Well, this week we had not been too correct about predicting market direction, the KLCI moved up by +36.7pts closing 1,141.75 just now. This week we had also turn bullish on the market for the first time since we had started this blog. Although many people that we spoke to did not agree with our view but we are still sticking to our opinion for the mean time. Concurrent with our change of mode, we are putting some investment in equities unit trust to set things in motion so that we have a position in equities if and when the stock market rebounds. We've chose a slightly more aggressive fund (Public Equity Fund) which focuses on KLCI blue chips and growth stocks. From our selection, one can tell that we are not entirely ultra bullish or super conservative, we neither chose a small cap fund/sector funds nor balanced funds. Our selection of stock is purely to gain exposure on the stock market with slight biasness to growth and KLCI-following.


So what went wrong with our prediction? Mainly, the easing of global oil prices. Oil prices are now trading US$135/barrel (-10%) from the high of US$150/barrel in early July 2008. Of the reason given for the easing of oil pressures were [1] higher US$ vs other major currencies, [2] expected global slow down which could soften oil demand [3] no supply disruptions as hurricane Dolly misses the refineries in the Gulf of Mexico (YouInvest feels sorry for those hit by Dolly). [4] US law-makers are setting in more requirements for crude oil futures trading to curb over-speculation.


On the domestic front, although corporate results weren't the brightest of all, but the re-negotiation of IPP (Independent Power Producers) on their power-purchasing agreement has put in glimpse of hope in the power producing industry. Recall that previously IPPs were required to pay wind-fall taxes beginning this month, we believe some profitability will be restored within the power sector following the changes in the new power-purchasing agreement.

Most probably when you read this article, you would have already known the outcome of Malaysian interest rate. However in our opinion, there should be NO rate hike because:



  1. The government need to do some "politically-correct measures" to ease burden on general public.

  2. Oil prices has receeded from its high by almost 12% and potentially could go down even more if US puts additional restrictions to trading activities of oil futures.

  3. Latest interest rate on mortgages have already priced in the 25-50bps increment, that is to say that the market has already priced inflation ahead of the central bank rates, hence, no point doing it.

  4. Leaving the interest rate unchanged could be the prelude for potential goodies in the up-coming Budget 2009 announcement in August.

If you read point number 1,2,4 again, that would also give you the reason why we had turn bullish this week.
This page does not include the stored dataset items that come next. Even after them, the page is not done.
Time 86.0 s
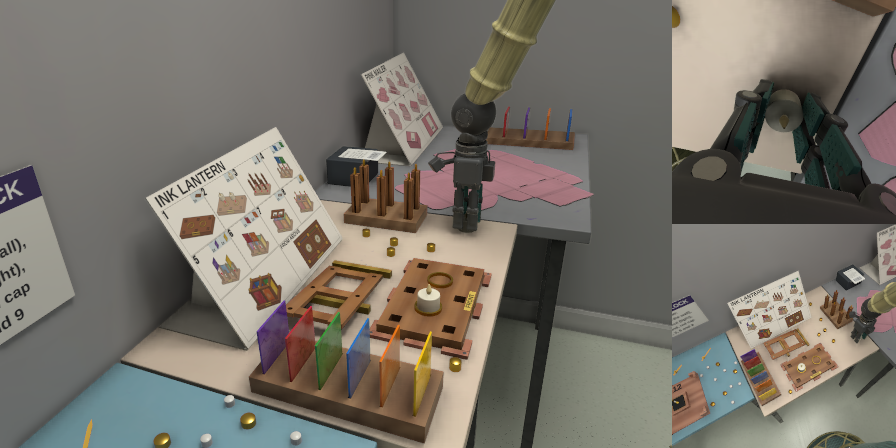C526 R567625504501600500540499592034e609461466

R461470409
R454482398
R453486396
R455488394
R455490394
Fingers crossed on Budget 2009 [we are expecting a people friendly budget this time around, fingers ] :) (check out our wish list in the next posting)
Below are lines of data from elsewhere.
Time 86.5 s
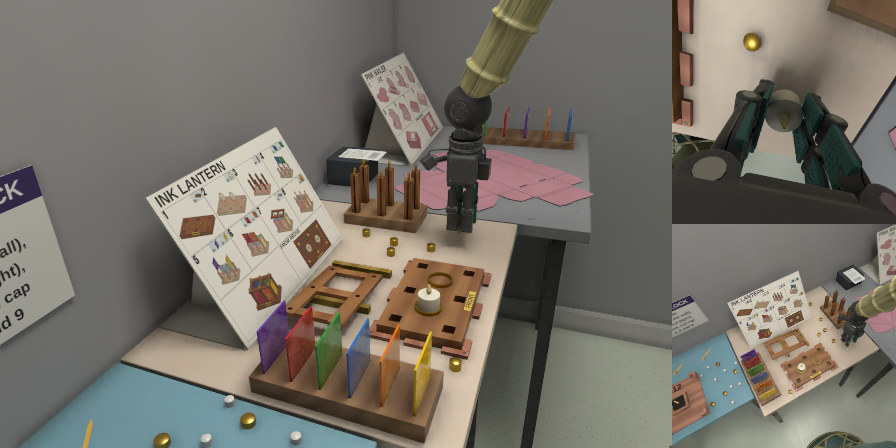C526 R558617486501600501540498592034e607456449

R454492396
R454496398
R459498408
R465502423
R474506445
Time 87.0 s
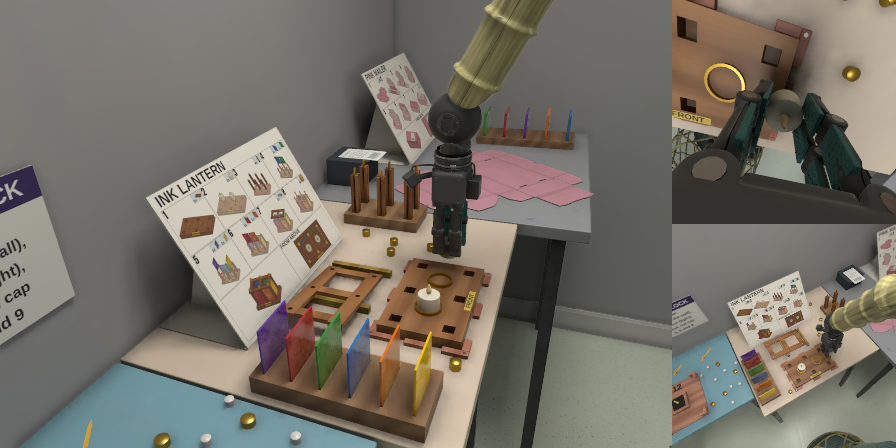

Recommendations: For first time investors, we are recommending to allocate 10% of the funds into pure equities unit trust. For those who have already invested and still making losses, we would advise to average down bit by bit.

Strategy: We will be increasing our portfolio in equities if there are any dips. Any dips of -50pts and below will be a good opportunity to buy. We are still waiting for even stronger buy signals and recoveries in the political scene to invest in equities even further than present level.